The Eu³⁺-doped xerogels with nominal composition (in molar ratio): TEOS:C₂H₅OH:H₂O:CH₃COOH = 1:4:10:0.5 (90 wt.%) CF₃COOH:Ca(CH₃COO)₂:Eu(CH₃COO)₃ = 5:1:0.05 (10 wt.%) were synthesized. In the presented procedure, the mixtures of tetraethoxysilane (TEOS), ethanol, water and acetic acid were put into round-bottom flasks and stirred for 30 min to perform the hydrolysis reaction. Simultaneously, Ca(CH₃COO)₂ and Eu(CH₃COO)₃ were dissolved in water and trifluoroacetic acid (TFA). In the next step, the obtained solutions were introduced into hydrolyzed tetraethoxysilane (TEOS) and mixed for another 60 min. After this time, the sols were dried at 35 °C for seven weeks to form transparent and colorless xerogels. To fabricate the glass-ceramics containing CaF₂ nanocrystals, the xerogels were heat-treated in a muffle furnace FCF 5 5SHP (Czylok, Jastrzębie-Zdrój, Poland) at 350 °C. The temperature was raised by 10 °C/min until the direct temperature (350 °C) was achieved and the xerogels were heat-treated for 10 h. Afterwards, resulted glass-ceramic materials were cooled down to room temperature in a closed furnace.

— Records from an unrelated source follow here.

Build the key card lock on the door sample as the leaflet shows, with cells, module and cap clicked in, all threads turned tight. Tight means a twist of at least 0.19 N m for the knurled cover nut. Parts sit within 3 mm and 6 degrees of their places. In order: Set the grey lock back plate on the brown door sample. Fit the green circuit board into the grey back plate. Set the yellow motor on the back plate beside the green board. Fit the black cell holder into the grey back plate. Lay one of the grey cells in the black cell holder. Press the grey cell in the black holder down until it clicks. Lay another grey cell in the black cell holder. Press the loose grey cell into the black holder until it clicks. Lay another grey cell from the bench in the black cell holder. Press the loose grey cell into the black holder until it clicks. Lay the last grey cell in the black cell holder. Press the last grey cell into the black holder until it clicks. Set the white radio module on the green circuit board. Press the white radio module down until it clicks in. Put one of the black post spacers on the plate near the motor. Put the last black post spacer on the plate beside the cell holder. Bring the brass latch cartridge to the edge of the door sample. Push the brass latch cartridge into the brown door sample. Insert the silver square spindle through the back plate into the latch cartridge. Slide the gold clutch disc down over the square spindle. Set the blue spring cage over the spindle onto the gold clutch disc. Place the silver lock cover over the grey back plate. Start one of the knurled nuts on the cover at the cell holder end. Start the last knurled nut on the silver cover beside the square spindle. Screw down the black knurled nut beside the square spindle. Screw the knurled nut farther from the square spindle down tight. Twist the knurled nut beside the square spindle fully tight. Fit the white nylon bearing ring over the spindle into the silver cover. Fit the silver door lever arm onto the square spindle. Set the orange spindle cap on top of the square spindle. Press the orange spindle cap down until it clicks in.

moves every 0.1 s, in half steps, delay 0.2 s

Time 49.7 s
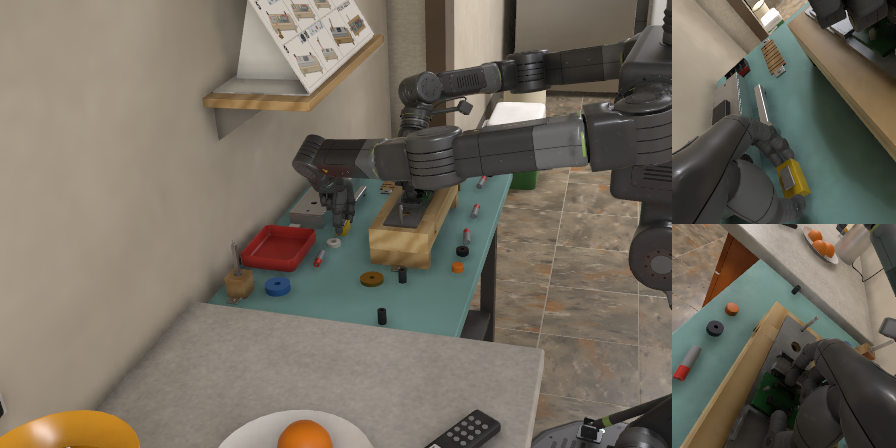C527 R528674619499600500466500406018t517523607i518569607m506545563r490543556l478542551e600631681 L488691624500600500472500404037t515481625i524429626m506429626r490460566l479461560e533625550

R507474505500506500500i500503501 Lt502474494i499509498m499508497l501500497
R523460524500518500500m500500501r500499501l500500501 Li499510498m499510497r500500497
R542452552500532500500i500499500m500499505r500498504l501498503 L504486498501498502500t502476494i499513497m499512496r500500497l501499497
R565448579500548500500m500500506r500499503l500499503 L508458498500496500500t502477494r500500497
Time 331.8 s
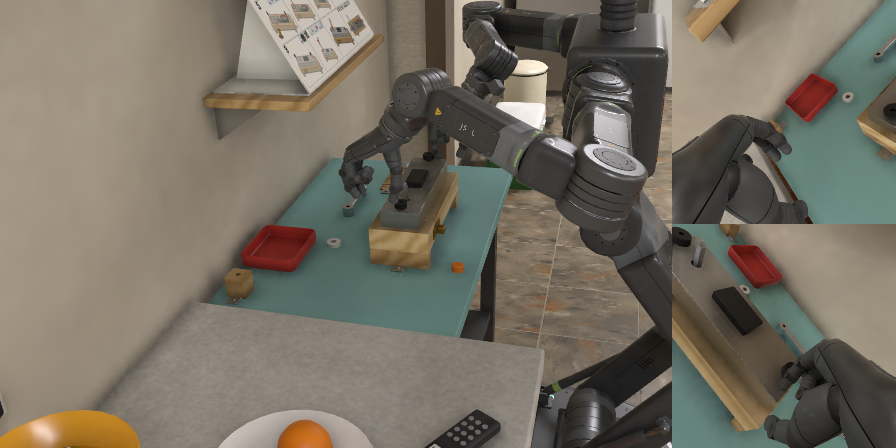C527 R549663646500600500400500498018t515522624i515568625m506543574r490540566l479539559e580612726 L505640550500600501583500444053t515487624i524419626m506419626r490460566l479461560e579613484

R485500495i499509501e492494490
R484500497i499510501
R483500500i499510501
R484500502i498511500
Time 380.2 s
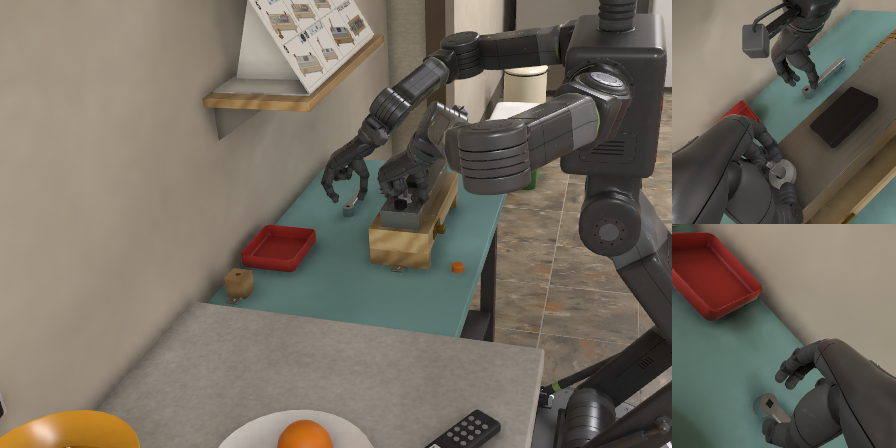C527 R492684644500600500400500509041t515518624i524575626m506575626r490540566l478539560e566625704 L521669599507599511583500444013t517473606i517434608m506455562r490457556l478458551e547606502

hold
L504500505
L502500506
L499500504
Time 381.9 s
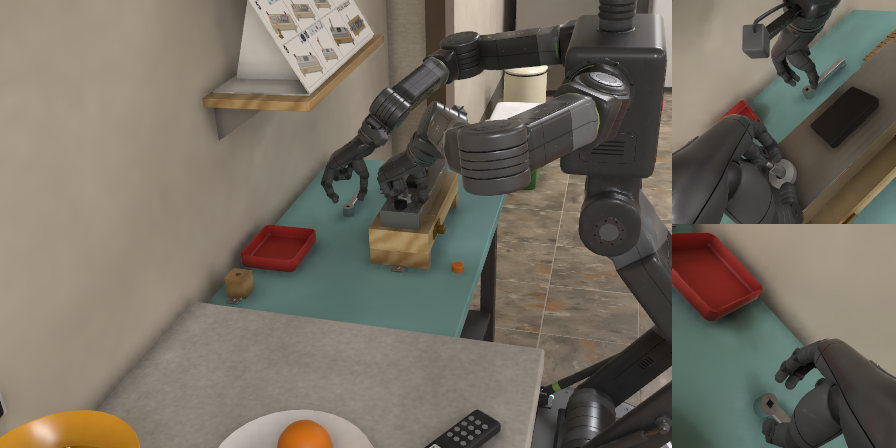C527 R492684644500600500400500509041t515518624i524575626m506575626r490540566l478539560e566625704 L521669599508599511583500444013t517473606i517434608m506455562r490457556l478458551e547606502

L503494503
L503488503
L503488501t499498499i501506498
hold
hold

Fabricated samples were characterized by a SETARAM Labsys thermal analyzer (SETARAM Instrumentation, Caluire, France) using the thermogravimetric analysis (TG) and differential scanning calorimetry (DSC) method. The DSC curves were acquired with heating rate of 10 °C/min and the curves were registered within temperature range from 40 °C to 500 °C. To verify the crystallization of the CaF₂ phase, the X-ray diffraction (XRD) analysis was carried out using an X’Pert Pro diffractometer supplied by PANalytical (Almelo, The Netherlands) with Cu Kα radiation. The TEM microscopy was also used and the CaF₂ nanocrystals were observed via a JEOL JEM 3010 electron transmission microscope (JEOL, Tokyo, Japan) operated at 300 kV. To determine the distribution of chemical elements in studied CaF₂:Eu³⁺ GCs, an energy dispersive X-ray spectroscopy (EDS) analysis was also performed using JEOL microscope. To examine the structural changes within silicate network during controlled heat-treatment, the infrared spectroscopy (IR-ATR) spectra were registered using the Nicolet iS50 ATR spectrometer (Thermo Fisher Scientific, Waltham, MA, USA) in the frequency region 500 cm⁻¹–4000 cm⁻¹. The luminescence measurements were carried out using a Horiba Jobin-Yvon FluoroMax-4 spectrofluorimeter (Horiba Jobin Yvon, Longjumeau, France) equipped with 150 W xenon lamp. The spectral resolution was ±0.1 nm. Decay curves were detected with the accuracy of ±2 μs. All structural and photoluminescence measurements were performed at room temperature.

3. Results and Discussion

3.1. Structural and Thermal Characterization of Sol-Gel Materials

Firstly, the IR-ATR technique was used for identification the chemical bonding and functional groups inside prepared sol-gel materials and the results are presented in Figure 1. To verify the structural changes during transformation of xerogels into CaF₂:Eu³⁺ GCs, the infrared spectra were recorded in the 500 cm⁻¹–4000 cm⁻¹ frequency region. The assignment of recorded infrared signals was carried out based on current literature [21,22]. For xerogels obtained after seven weeks from synthesis, the creation of three-dimensional silicate network was confirmed. Indeed, the presence of infrared (IR) signals near 1193 cm⁻¹, 799 cm⁻¹ (Si-O-Si siloxane bridges), 1134 cm⁻¹, 1044 cm⁻¹ and 963 cm⁻¹ (Qⁿ units in SiO₄ tetrahedrons: Q⁴, Q³ and Q², respectively) indicates that polycondensation reaction occurred. In addition, we identified the presence of vicinal or geminal Si-OH groups (~3664 cm⁻¹), hydrogen-bonded Si-OH moieties (~3398 cm⁻¹) and hydrogen-bonded OH groups (~3233 cm⁻¹) originated from residual organic solvents and water. The IR signals located at 1664 cm⁻¹ (C = O groups vibrations) as well as 1447 cm⁻¹ (C-H vibrations) also confirmed that the porous sol-gel network was filled by liquids. It should be noted that the infrared peak at ~1664 cm⁻¹ frequency region was also assigned to adsorbed water and Si-OH groups. Moreover, the presence of un-decomposed calcium and europium (III) trifluoroacetates was also confirmed (1193 cm⁻¹, 1134 cm⁻¹).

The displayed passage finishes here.